Damit ist dieses auf dem besten Wege dazu, zum Nachfolger von
Ludwig Otts häufig aufgelegtem Grundriss der Dogmatik
(91978) zu werden.
Dies nicht nur aufgrund der Auflagenstärke
und weil es sich bei dem Lehrbuch im Unterschied zu allen anderen
auf dem Markt befindlichen Dogmatiklehrbüchern in deutscher
Sprache um ein einbändiges, aus einer Hand
hervorgegangenes Werk handelt. Auch unter didaktischem Aspekt,
der sicher mit ein Erfolg für Otts Werk war (2),
wird kaum eine zweite deutschsprachige Dogmatik jener von Müller
das Wasser reichen können. Die bei Ludwig Ott im Hintergrund
stehende profunde Kenntnis der Theologiegeschichte sowie der
aktuellen Theologie stellt auch Müller in sehr langen
theologiegeschichtlichen Ausführungen, besonders häufig auch
aus dem Bereich der mittelalterlichen Theologie, unter Beweis.

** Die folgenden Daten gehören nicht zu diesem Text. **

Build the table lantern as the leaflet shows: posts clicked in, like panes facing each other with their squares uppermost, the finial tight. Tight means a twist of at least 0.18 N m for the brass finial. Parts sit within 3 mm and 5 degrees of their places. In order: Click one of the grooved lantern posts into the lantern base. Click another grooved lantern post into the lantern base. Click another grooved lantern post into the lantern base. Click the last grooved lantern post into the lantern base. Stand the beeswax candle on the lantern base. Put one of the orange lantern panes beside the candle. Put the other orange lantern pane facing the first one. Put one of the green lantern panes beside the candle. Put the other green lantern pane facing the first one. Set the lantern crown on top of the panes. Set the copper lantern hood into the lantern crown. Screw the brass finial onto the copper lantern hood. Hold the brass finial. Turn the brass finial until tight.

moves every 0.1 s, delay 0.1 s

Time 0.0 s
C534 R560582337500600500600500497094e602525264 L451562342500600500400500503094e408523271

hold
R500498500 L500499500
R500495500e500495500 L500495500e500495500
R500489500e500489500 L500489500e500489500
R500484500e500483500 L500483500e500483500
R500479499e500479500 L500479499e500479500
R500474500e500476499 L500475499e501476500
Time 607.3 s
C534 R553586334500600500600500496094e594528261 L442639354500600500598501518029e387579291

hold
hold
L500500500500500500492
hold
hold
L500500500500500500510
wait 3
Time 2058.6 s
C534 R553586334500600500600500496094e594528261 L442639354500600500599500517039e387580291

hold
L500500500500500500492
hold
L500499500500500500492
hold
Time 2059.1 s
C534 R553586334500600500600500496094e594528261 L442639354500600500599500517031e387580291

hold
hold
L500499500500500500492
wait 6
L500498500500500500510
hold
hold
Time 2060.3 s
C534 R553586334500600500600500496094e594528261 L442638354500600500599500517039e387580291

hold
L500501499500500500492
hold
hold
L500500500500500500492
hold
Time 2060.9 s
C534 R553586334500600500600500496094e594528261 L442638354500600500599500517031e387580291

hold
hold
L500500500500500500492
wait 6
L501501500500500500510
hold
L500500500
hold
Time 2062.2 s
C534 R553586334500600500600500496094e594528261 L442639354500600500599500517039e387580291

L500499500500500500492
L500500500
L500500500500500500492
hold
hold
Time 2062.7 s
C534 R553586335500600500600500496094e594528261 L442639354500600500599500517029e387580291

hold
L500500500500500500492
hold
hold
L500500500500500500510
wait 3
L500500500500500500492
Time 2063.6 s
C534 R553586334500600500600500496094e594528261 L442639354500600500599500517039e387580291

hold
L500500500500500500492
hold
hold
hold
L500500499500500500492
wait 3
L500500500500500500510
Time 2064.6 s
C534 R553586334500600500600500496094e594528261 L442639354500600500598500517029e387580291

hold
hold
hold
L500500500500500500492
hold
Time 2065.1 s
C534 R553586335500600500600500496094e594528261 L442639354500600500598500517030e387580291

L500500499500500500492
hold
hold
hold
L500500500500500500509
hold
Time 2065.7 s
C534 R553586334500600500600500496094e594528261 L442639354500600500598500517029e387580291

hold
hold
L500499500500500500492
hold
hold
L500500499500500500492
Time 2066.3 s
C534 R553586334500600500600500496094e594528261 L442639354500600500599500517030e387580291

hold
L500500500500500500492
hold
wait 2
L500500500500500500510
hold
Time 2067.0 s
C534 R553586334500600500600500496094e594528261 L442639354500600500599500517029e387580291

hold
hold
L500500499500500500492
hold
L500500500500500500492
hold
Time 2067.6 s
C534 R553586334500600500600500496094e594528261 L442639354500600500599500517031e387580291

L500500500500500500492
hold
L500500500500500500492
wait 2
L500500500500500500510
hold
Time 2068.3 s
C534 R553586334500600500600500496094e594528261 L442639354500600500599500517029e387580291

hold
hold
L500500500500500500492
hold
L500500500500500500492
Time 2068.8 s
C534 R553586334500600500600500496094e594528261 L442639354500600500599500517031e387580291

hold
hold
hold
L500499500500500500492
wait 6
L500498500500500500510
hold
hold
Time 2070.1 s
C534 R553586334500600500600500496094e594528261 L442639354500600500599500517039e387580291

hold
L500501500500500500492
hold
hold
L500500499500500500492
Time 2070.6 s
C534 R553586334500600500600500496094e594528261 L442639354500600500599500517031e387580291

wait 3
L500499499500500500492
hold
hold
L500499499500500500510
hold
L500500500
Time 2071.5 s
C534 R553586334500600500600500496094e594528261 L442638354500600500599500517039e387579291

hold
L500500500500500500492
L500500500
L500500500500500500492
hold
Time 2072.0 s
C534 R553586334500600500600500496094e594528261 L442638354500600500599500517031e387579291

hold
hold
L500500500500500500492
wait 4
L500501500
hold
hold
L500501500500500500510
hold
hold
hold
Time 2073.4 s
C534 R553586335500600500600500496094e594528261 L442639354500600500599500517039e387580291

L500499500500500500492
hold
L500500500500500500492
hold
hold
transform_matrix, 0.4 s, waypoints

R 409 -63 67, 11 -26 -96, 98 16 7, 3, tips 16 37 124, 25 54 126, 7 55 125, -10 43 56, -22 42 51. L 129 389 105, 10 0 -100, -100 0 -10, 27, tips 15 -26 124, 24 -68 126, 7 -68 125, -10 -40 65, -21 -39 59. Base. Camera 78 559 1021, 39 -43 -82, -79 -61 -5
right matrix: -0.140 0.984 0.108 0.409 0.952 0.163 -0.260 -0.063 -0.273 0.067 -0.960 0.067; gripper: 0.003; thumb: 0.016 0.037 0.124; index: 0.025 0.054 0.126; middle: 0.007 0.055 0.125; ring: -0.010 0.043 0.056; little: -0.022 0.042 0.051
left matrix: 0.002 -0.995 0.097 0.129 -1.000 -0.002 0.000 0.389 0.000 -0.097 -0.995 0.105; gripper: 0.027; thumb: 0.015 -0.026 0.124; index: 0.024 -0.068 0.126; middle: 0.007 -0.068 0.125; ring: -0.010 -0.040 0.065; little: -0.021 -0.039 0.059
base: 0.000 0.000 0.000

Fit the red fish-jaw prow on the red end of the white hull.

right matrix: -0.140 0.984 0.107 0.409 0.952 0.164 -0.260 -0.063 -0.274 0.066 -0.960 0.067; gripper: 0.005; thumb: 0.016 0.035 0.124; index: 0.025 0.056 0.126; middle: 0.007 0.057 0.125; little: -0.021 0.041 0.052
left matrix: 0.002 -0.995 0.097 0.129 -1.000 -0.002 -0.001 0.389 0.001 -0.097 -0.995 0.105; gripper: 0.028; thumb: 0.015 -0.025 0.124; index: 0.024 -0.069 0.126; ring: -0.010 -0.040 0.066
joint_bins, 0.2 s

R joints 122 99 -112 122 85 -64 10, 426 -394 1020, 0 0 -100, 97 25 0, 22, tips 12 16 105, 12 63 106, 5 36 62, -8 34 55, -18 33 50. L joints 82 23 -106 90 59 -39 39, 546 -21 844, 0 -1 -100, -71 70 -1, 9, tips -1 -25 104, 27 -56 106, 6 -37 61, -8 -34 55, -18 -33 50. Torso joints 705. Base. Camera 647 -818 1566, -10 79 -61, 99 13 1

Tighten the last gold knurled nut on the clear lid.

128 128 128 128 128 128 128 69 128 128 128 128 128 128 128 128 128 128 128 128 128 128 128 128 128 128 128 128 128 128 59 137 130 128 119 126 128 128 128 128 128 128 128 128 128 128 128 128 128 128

Alle wesentlichen Fragen der Dogmatik werden angesprochen.
Was Müllers Dogmatik auf den ersten Blick
von jener Otts und allen anderen Lehrbüchern der klassischen
Dogmatik unterscheidet, ist der radikal veränderte Aufbau seiner
Dogmatik. War das klassische Schema eng an die Gliederung des
Glaubensbekenntnisses und in einem weiteren Schritt an die Summa
theologiae des Thomas angelehnt gewonnen und von daher strikt
theozentrisch gehalten, so hat Müller, Schüler eines Schülers
von Karl Rahner (Karl Lehmann), nun mit dem Vorschlag Karl Rahners,
die Abfolge der klassischen Traktate aufzugeben, Ernst gemacht.
Vorausgeschickt hat er dieser Neukonzeption den Vorwurf an die
klassische Theologie, in ihrer manchmal etwas sehr
schematischen Gliederung bestehe die Gefahr, dass man
die immanente Trinität Gottes schon bei der Behandlung der Schöpfungslehre
als gegeben voraussetzt, obwohl sie sich erst im Gang der
Heilsgeschichte (ökonomische Trinität) als das transzendente
Prinzip von Schöpfung und Heilsgeschichte manifestiert. (40)
Damit ist die folgenreiche Entscheidung gefallen, dass Müllers
Dogmatik sich nun nicht mehr wie die klassische Theologie in
ihren besten Vertretern als Wissenschaft von oben,
als subalternierte Wissenschaft aus dem Wissen Gottes und der
Selige (3), sondern als eine solche von unten
verstehen möchte. Dass sie durch diese enge Anlehnung an das
heilsgeschichtliche Konzept ihren Wissenschaftscharakter gefährdet,
sei nur nebenbei erwähnt und in Frage gestellt, ob es für
dessen Wiedergewinnung wirklich genügt, dass sie sich auch bemüht,
eine Beitrag zu der Frage zu leisten, wie Menschsein glücken
kann (27).
Als alles bestimmender Ausgangspunkt steht am
Anfang eine sehr ausführliche, sehr eng wiederum an Karl Rahners
anthropologische Wende der Theologie und Vorstellungen der nouvelle
théologie angelehnte Offenbarungstheologische
Erkenntnislehre. Hier werden konsequent die Weichen für
den weiteren Aufbau gestellt und zugleich die Charakterisierung
der gegenwärtigen Dogmatik als überflutet und ganz in Bann
gehalten von fundamentaltheologischen Fragestellungen, bestätigt.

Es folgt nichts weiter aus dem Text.